Il existe assurément un discours anti-médias très répandu permettant à ceux qui le tiennent de justifier de ne pas s'informer (ou de ne pas le faire sérieusement) mais aussi de jouer aux esprits lucides. Ce discours, qui néglige l'existence d'une presse s'essayant à bien faire son travail, n'est pas recevable.
Il n'en reste pas moins que les orientations et la frilosité d'un certain nombre des médias les plus influents posent un grave problème à notre vie démocratique.
J'évoquais dans quelques textes publiés ici depuis le début de l'offensive israélienne à Gaza ma conviction que nous informer n'était pas le souci exclusif de rédactions non occupées à une franche désinformation, ces rédactions ayant aussi comme préoccupation - et probablement comme préoccupation première - d'être à peu près au diapason d'une humeur nationale supposée (qu'elles contribuent du reste à définir).
Bref, le souci d'image avant l'information : on choisira ses invités non en fonction de leur pertinence mais de l'adéquation entre leurs discours et l'air du temps politico-médiatique. Et cela, même lorsqu'un massacre de l'ampleur de ce qui est commis à Gaza a lieu.
Dès lors, comme je le relevais précédemment, des personnalités singeant l'équilibre (l'équilibre supposé du moment) seront des invités parfaits. Ceux que l'on sait susceptibles de dire des choses exactes mais jugées encore non audibles seront en revanche écartés. Dans le contexte qui est ici en question, c'est un choix des rédactions particulièrement grave puisque, on l'a bien vu, le gouvernement français est incapable d'agir à la mesure de la situation sans qu'un consensus public se fasse au préalable sur l'urgence à mettre le gouvernement israélien sous pression.

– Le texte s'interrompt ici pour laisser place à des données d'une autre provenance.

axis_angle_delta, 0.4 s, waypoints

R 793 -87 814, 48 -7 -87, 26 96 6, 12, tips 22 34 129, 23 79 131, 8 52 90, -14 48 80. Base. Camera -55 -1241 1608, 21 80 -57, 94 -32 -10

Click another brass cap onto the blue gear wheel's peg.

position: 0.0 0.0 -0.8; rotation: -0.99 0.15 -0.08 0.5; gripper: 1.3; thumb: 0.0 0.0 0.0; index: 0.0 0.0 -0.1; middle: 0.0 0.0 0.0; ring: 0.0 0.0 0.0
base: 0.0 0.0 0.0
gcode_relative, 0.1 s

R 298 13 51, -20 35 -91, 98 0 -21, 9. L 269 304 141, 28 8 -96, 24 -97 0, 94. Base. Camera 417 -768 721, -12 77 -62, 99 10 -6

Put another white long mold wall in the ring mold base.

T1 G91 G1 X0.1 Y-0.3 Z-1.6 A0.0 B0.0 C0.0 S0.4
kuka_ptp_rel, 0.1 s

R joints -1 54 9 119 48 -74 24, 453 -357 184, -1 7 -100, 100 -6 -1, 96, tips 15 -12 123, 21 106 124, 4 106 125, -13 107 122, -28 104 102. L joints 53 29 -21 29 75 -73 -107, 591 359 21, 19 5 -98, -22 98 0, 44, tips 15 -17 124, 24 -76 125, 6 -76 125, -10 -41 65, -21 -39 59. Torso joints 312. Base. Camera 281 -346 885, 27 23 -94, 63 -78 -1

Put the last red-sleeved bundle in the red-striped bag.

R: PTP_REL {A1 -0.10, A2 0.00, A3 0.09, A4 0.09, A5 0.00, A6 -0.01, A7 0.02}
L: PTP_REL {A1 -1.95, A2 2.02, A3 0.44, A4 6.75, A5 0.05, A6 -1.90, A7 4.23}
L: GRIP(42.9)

On observe maintenant, sans surprise, un changement d'orientation chez des journalistes ou rédactions qui jusque là ne s'étaient pas montrés très émus par le sort fait aux Palestiniens. Nul doute que s'il faut encore changer d'orientation, ils le feront, éventuellement avec la morgue de ceux qui poussent dans ses retranchements un invité dont ils partageaient pourtant, la veille encore, les vues. Cela pour les plus vulgaires.
Mais quid des plus pondérés, moins outranciers et moins détectables ? Il y a moins d'une dizaine de jours Rony Brauman était invité à s'exprimer dans l'émission C ce soir. Auparavant, explique-t-il à Acrimed, il y fut "invité 5 ou 6 fois en quelques mois, et « désinvité » à chaque fois". Brauman précise : "Il y a pourtant des gens dont je me sens proche qui s’y expriment, on y voit des débats pluralistes, mais je n’y suis pas convié, ou plutôt j’en suis exclu après y avoir été convié."
Donc, pas la pire des émissions mais tout de même. Brauman fut certainement jugé trop clivant. On y préféra Delphine Horvilleur ou Joann Sfar, dont j'ai déjà largement évoqué les peu rigoureuses et très orientées contributions à l'évocation de cette actualité (deux personnalités qui à ce jour n'ont toujours pas appelé à la mise sous pression d'Israël, réclamée en revanche par Brauman dès le mois d'octobre 2023).
Il ne faisait en somme pas bon, il n'y a pas si longtemps, rappeler "qu’il y avait des êtres humains sous le tapis de bombes israéliennes" (Brauman toujours) tandis que la reprise de "tous les thèmes de la propagande israélienne" (ibid.) allait souvent bon train : outre Brauman, d'autres "experts reconnus du Proche-Orient et d’Israël", Alain Gresh et Sylvain Cypel, ont été en effet selon lui "blacklistés" par les médias mainstream. Quant au collectif juif décolonial Tsedek!, résolument engagé contre l'action meurtrière d'Israël, l'ancien président de Médecins sans frontières n'est pas étonné qu'on ne l'ait pas sollicité puisque "la gauche radicale n’a quasiment aucun accès aux médias mainstream." Être clairement de gauche c'est coupable, même si vous dénoncez justement une atrocité.
Il faut donc mesurer où nous en sommes : des médias mainstream qui hésitent à dire les choses - ou à les dire jusqu'au bout - dans un contexte d'éradication de milliers d'enfants, malgré les prises de position préalables, parfaitement claires et documentées, de responsables de l'ONU, d'organisations de défense des droits humains, d'universitaires et d'autres personnalités et organisations encore.
Voilà comment nous sommes "informés".